Top 3 UT MD Anderson abstracts at AACR 2026
April 15, 2026
At the 2026 American Association for Cancer Research (AACR) Annual Meeting, UT MD Anderson experts will showcase their cutting-edge work that impacts patients across the globe.
I’m so proud of all the progress our researchers have made in discovery science and translational research that will be on display. These advancements will bring forth new therapies for our patients and advance our understanding of the biologic processes that ultimately drive the disease.
For this year’s meeting, our researchers will present nearly 220 abstracts. Here, I’ll highlight three of them that hope to lay the groundwork for future breakthrough discoveries.
A new approach to immune checkpoint inhibition may preserve quality of life for some patients with oral lesions
Approximately 5% of the general population have precancerous lesions in their mouth that can carry up to a 36% risk of progression to oral cancer, explains head and neck surgeon Moran Amit, M.D., Ph.D. While many patients undergo surgery to remove these lesions, the risk of recurrence after surgery can be as high as 40%.
“For these patients, the choice has always been between surgery that gradually erodes their ability to speak and swallow, or watchful waiting that leaves them in a state of uncertainty,” says Amit.
Prior research has found that treatment with the immune checkpoint inhibitor nivolumab can reduce the size and the risk of progression of precancerous oral lesions. But when this treatment is delivered through an intravenous infusion, it can come with toxicities and side effects.
On April 21, at the AACR Annual Meeting, Amit will present findings from a Phase 1 trial that examined injecting nivolumab directly into the lesions. This could potentially allow some patients to avoid surgery and the negative side effects that can come with intravenous infusions. The implications could extend to other types of precancerous lesions.
“In this trial, we wanted to investigate whether a simple, targeted injection of immunotherapy directly into the lesion could shrink it and retrain the immune system to fight it. If successful, we're not just treating a lesion; we're giving patients back their voice,” says Amit.
AI model may help predict immunotherapy response in some patients with lung cancer
One of the most significant challenges in treating metastatic non-small cell lung cancer is that it is a very diverse disease, and clinicians do not have many reliable methods for predicting how patients will respond to treatment.
Rukhmini Bandyopadhyay, Ph.D., a postdoctoral fellow at UT MD Anderson, and colleagues in the lab of Jia Wu, Ph.D., are harnessing the power of artificial intelligence to improve the ability to make these predictions and better inform key treatment decisions.
Their platform, Path-IO, works by identifying specific features within the tumor microenvironment to understand how tumors and the surrounding tissues are organized. The model then combines this information with available imaging and clinical data to estimate how likely a patient is to benefit from immunotherapy.
Path-IO, as the name indicates, is based on an emerging field known as pathomics. Pathomics tools use AI to visually recognize structures and patterns that humans may miss, but they are grounded in their known roles in immunotherapy response. As a result, the predictions they make are explainable, compared to so-called “black box” AI tools, which is a significant distinction for their potential to reach the clinic.

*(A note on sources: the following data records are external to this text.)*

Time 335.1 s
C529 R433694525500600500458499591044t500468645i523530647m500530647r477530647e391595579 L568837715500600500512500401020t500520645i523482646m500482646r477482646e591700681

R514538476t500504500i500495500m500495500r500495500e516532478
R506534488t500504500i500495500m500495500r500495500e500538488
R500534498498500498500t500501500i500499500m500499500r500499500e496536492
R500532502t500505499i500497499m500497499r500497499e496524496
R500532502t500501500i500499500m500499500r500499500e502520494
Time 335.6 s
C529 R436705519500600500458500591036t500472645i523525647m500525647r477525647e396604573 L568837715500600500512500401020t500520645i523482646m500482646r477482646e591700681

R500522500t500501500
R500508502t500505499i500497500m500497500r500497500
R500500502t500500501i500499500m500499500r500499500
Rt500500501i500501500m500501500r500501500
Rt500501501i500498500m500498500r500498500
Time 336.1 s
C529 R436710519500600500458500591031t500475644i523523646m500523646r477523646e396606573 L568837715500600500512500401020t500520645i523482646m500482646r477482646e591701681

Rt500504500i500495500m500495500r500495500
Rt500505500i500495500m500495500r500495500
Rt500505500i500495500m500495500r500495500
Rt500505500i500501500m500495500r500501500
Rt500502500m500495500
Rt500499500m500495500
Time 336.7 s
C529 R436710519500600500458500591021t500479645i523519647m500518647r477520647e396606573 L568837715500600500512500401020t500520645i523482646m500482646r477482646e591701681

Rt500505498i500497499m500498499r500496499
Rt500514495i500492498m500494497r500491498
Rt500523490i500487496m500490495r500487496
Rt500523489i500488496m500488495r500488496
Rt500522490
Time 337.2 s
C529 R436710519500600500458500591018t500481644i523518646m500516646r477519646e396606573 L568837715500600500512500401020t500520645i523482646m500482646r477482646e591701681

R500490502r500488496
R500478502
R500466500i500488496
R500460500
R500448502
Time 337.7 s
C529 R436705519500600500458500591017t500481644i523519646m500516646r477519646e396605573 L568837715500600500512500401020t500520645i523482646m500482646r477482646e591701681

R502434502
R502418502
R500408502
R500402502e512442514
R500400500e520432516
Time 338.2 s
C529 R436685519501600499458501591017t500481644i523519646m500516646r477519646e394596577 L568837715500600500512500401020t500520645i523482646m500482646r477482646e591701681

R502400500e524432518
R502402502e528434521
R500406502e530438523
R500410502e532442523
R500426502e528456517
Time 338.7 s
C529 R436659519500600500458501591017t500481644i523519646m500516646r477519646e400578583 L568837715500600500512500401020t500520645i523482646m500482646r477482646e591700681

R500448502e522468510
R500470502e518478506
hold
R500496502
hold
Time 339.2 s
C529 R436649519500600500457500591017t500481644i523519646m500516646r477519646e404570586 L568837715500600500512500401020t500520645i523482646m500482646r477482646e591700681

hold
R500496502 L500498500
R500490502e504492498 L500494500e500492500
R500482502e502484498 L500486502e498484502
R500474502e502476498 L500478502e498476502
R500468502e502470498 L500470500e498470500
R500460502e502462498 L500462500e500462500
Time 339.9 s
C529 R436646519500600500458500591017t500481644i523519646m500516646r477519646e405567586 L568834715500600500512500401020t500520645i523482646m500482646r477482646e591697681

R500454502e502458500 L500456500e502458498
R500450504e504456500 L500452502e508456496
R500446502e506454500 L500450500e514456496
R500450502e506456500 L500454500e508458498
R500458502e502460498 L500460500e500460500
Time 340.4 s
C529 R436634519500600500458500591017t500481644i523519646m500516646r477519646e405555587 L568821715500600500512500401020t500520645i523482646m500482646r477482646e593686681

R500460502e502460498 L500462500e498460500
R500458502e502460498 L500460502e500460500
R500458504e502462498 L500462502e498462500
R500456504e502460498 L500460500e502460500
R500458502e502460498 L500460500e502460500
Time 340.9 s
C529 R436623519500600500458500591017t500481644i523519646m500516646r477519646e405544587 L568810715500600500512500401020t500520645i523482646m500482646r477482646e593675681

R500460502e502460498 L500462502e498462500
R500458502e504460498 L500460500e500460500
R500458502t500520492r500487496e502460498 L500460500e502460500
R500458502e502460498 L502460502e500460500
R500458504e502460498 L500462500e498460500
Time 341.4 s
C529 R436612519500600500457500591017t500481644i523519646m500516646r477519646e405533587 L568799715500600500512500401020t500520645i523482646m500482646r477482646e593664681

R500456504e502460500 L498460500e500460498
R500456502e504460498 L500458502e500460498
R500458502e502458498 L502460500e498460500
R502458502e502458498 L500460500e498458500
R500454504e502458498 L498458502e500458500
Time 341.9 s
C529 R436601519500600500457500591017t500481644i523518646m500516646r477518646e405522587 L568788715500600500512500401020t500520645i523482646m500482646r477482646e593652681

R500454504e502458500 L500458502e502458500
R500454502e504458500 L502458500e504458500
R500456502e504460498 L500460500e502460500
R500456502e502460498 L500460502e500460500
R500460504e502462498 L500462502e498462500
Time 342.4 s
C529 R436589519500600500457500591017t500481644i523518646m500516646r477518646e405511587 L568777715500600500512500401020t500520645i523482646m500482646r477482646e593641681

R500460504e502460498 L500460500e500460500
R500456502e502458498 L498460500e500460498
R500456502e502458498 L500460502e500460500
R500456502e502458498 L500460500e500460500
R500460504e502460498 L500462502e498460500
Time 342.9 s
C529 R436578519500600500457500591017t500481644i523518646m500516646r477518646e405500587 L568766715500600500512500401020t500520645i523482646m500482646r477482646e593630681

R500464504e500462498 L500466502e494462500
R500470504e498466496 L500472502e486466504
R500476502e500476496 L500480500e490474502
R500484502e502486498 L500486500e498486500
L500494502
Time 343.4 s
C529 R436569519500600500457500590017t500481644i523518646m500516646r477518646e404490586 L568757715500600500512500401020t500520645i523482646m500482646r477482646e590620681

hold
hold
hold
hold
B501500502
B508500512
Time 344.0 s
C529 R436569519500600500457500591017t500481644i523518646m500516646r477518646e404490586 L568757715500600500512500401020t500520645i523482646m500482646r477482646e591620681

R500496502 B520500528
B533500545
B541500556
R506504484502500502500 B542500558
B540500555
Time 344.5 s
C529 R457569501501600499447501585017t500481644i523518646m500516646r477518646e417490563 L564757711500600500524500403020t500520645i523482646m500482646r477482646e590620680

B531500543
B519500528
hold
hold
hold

“There is still some work to do before they’re ready for the clinic, but pathomics platforms like Path-IO will hopefully become extremely valuable tools to help clinicians make faster and more informed decisions for their patients,” says Bandyopadhyay.
Bandyopadhyay will present the results of this study on April 20.
Novel treatment combination shows promising antitumor activity in some advanced tumors
Timothy Yap, M.B.B.S., Ph.D., will present the first clinical data on a novel combination treatment for advanced solid tumors with specific genetic alterations.
Preclinical data showed significant potential for combining the WEE1 inhibitor zedoresertb and the PKMYT1 inhibitor lunresertib for patients with some genetic alterations. In models, the two worked well together because of the way cancer cells respond to each of them as a monotherapy.
This effect pushes cells past their ability to repair their own DNA, inducing a type of cell death.
"Cancers with these specific alterations represent areas of unmet clinical need with no available standard-of-care targeted treatment options,” explains Yap. “If this combination is successful and well tolerated, it could be a significant milestone, especially in ovarian cancers where these alterations are more common.”
Yap will present the full data from the trial on April 19.
Albert Koong, M.D., Ph.D., is chief scientific officer at UT MD Anderson.